富士はまだ遠く

さぁ、いつになったら富士山に登りはじめるのか。
よこみちとmark-naの珍道中はまだ始まったばかり。






富士山に向かうバスで渋滞に遭遇したよこみちとmark-na。



「まだマイカー規制されてないからなぁ」



あ、そういうのがあるんや。



…いやいや、ちょっと待て。
この調子で5合目まで混んでんの?
まだちょうど半分くらいしか来てないよね?
ここまでで大体1時間かかってるから、それと同じ距離が混んでたら…。



しょっぱなから夜間登山、かな」



いやいやいやいや!
ヘッドランプは持ってきたけど、心の準備が!



mark-naは、すでに夜間登山に備えてか、抱え込んだザックに突っ伏して沈黙した。



よこみちは、さっきからほとんど進んでいない車窓をぼんやりと眺め、静かにため息をついた。

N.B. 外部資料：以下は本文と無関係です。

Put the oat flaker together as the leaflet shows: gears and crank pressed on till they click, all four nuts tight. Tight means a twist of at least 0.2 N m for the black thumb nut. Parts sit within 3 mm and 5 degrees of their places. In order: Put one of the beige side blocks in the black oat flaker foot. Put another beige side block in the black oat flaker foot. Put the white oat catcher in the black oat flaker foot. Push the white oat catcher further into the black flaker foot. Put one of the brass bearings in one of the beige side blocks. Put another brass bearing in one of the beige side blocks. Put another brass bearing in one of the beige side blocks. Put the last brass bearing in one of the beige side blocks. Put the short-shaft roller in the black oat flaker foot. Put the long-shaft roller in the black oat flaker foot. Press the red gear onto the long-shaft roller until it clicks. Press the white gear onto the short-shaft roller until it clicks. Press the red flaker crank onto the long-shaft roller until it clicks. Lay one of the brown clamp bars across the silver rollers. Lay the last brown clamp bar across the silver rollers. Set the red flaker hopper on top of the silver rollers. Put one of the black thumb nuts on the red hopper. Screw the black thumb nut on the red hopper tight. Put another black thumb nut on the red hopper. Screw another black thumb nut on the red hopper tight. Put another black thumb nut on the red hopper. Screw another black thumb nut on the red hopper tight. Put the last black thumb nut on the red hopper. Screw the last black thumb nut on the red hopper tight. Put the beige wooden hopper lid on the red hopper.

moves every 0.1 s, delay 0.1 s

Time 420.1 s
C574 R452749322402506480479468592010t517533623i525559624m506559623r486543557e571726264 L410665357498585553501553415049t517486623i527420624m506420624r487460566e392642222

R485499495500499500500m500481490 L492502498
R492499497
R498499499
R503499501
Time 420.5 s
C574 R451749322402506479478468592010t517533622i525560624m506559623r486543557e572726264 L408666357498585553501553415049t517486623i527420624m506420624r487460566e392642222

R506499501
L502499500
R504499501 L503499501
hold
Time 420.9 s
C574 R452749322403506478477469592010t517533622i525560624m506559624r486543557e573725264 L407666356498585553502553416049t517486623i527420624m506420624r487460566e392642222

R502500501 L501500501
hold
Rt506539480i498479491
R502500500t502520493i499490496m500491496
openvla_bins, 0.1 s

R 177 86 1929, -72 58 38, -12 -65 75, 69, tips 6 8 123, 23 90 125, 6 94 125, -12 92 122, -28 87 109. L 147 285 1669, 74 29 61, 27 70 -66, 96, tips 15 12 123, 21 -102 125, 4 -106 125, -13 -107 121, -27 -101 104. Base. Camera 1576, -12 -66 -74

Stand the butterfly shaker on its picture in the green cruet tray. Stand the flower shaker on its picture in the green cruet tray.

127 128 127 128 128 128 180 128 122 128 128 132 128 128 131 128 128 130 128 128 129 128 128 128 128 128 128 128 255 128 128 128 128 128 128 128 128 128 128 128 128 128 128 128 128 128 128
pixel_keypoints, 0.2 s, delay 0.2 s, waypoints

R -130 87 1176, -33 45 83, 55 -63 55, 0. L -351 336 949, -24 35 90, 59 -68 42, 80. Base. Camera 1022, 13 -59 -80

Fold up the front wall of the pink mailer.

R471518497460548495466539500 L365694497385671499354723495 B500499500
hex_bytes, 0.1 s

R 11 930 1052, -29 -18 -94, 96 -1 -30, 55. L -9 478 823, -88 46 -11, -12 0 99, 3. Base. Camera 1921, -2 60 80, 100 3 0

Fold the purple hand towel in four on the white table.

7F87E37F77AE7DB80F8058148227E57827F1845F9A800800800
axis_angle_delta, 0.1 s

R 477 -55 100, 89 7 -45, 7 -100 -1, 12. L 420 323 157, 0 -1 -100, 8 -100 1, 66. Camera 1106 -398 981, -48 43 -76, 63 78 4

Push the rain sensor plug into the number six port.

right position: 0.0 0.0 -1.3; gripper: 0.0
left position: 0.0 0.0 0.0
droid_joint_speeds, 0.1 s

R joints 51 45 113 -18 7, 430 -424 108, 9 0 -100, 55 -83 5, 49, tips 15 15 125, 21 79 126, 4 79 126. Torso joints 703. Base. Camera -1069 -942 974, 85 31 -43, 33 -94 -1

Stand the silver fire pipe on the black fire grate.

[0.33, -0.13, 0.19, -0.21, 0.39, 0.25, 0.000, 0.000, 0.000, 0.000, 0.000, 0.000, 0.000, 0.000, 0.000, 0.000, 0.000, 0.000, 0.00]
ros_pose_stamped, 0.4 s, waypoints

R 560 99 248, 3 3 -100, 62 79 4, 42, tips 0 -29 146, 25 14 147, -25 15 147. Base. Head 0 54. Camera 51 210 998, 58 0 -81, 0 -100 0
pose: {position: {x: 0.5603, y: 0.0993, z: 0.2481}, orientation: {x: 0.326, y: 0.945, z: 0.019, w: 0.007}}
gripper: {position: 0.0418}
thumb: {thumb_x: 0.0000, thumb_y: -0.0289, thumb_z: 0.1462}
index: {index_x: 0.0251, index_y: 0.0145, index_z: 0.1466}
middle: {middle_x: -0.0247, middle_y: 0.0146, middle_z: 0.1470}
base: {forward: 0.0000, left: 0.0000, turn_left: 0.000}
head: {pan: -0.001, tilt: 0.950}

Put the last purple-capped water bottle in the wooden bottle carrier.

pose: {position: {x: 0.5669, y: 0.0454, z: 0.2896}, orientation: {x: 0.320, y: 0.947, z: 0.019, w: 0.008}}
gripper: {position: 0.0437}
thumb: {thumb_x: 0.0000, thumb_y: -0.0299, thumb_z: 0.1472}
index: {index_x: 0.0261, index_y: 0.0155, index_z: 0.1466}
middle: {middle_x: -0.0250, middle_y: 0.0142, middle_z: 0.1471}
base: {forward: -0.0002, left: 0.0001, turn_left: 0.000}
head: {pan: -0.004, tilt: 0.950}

もうかれこれ30分はそうしていただろうか、よこみちもそろそろ夜間登山を覚悟しはじめた頃。



左手にサーキットが見えた。
駐車場にはたくさんの車がとまり、サーキットにはカートが走り回っている。



ふーん、何かのイベントかぁ。



サーキットを通り過ぎた頃、ふいにバスが快調に走りだした。



あ、もしかして。



さっきのイベントで混んでたのか。



快適なスピードで走り続けるバス。



良かった、夜間登山しなくて良いみたいだ。



とりあえず安心したものの、マイカー規制はされてないので、5合目付近で混雑してるのは確かだけど。



そうこうしてるうち、山中湖がみえてきた。
湖畔の道路を、ロードバイクやジョギングの人たちが気持ち良さそうに走っていく。
良いなぁ。



けっこう大きな湖で、波もなく静かな水面にスワンボートがたくさん浮かんでいる。


「調子のってスワンボートで向こうの方まで行ったら…」
戻ってくんの大変やんな。
もうそら相当たいへんやわ。



よく見ると、1隻やけに大きなスワンボートが。



ちょ、あれ。
親玉がおるで。



フェリーくらいありそうなスワンが、対岸近くをゆっくり旋回していた。



でか!



ちょちょちょ、首んとこ意味なくね?



こういうしょーもない事でテンションのあがる三十路男子約2名を乗せて、まだバスは走る。



つづく。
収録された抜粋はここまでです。